Na terça-feira, uma calma inquietante reinou em Porto Príncipe, apesar de serem ouvidos tiros em alguns bairros, segundo um correspondente da agência France-Presse (AFP) e moradores.
Sem Presidente, nem parlamento, pois o último chefe de Estado, Jovenel Moïse, foi assassinado em 2021, o Haiti não tem eleições desde 2016. Ariel Henry, nomeado por Jovenel Moïse, deveria ter deixado o cargo no início de fevereiro.
As gangues assumiram o controlo de áreas do país de 11,6 milhões de habitantes.
O ministro dos Negócios Estrangeiros de França anunciou esta terça-feira a retirada do seu "pessoal não essencial", depois de medida semelhante da UE no dia anterior.
Após meses de procrastinação, o Conselho de Segurança da ONU deu o seu acordo em outubro para enviar uma missão multinacional liderada pelo Quénia ao país.
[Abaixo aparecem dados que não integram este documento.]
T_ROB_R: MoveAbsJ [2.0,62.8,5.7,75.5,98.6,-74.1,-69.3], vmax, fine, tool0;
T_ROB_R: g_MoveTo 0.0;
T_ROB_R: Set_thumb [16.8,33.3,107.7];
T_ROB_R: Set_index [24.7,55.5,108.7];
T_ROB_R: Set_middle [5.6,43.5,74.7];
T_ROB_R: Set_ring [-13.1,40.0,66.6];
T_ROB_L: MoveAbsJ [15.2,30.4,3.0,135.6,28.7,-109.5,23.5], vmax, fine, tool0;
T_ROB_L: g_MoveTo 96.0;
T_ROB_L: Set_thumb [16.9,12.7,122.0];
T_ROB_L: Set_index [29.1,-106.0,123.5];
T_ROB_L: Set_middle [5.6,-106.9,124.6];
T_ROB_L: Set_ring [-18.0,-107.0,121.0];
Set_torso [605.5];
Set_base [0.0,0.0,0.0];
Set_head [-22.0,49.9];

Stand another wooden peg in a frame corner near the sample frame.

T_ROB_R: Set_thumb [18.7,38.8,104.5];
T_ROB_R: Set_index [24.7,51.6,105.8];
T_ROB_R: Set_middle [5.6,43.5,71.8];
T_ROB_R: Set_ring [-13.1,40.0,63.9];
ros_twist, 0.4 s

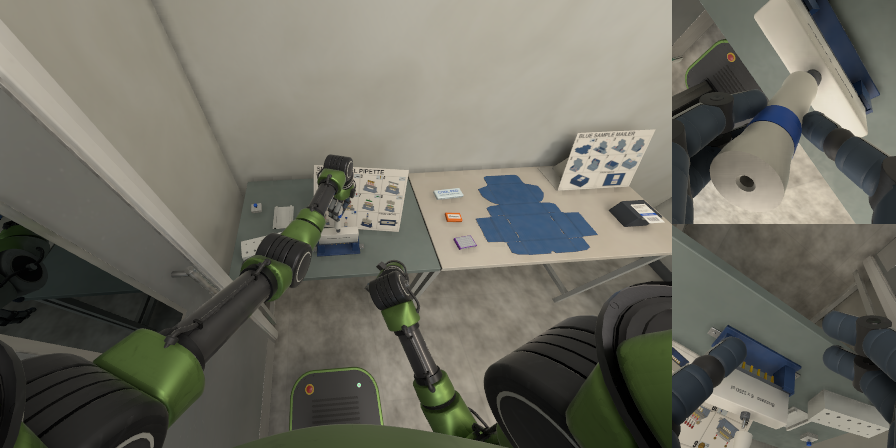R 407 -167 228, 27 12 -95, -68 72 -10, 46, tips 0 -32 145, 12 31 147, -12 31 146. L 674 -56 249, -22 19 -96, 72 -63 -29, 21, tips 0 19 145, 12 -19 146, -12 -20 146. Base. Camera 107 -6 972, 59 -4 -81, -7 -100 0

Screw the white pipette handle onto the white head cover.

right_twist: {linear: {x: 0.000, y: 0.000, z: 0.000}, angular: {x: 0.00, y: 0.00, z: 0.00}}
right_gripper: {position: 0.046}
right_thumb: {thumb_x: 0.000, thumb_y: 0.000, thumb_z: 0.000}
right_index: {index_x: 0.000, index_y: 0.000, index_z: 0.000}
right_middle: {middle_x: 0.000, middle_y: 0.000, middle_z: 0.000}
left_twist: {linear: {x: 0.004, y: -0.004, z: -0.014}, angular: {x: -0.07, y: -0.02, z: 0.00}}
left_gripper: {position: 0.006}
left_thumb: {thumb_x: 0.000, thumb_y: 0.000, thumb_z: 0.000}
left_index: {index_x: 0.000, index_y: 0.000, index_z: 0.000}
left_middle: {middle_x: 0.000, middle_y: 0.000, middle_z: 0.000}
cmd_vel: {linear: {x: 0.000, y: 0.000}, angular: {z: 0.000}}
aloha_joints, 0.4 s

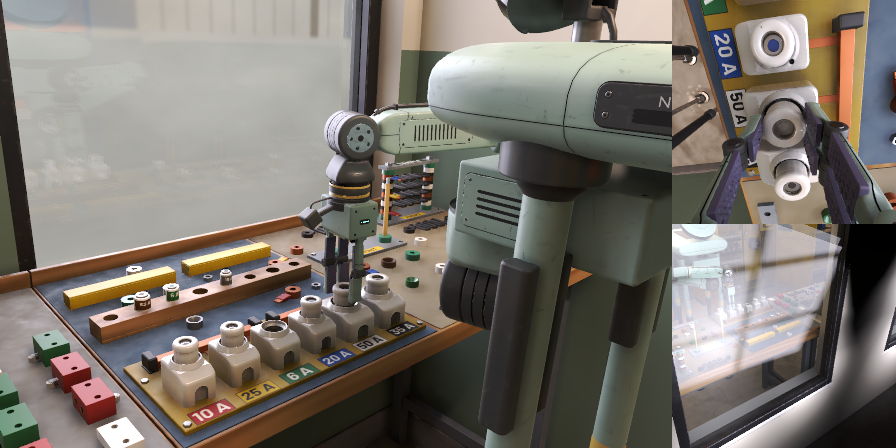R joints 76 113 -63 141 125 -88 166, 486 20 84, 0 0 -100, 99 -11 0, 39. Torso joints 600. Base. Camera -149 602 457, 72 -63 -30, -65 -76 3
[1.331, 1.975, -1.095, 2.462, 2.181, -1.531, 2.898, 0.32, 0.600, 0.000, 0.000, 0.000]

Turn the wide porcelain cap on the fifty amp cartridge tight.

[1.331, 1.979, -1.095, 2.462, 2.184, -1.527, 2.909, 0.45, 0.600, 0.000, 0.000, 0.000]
Mas o governo queniano decidiu suspender o envio planeado dos seus agentes policiais, citando uma "mudança radical após o colapso total da lei e da ordem e a demissão do primeiro-ministro".
Washington respondeu imediatamente que não via razão para este adiamento.
O Haiti continua a ser o país mais pobre do continente americano.
O chefe do Programa Alimentar Mundial (PMA) no Haiti, Jean-Martin Bauer, alertou em comunicado esta terça-feira que o país está a passar por "uma das crises alimentares mais graves do mundo - 1,4 milhão de haitianos estão a dois dedos da fome".
Segundo a Organização Internacional para as Migrações, 362 mil pessoas estão atualmente deslocadas no Haiti, um número que aumentou 15% desde o início do ano.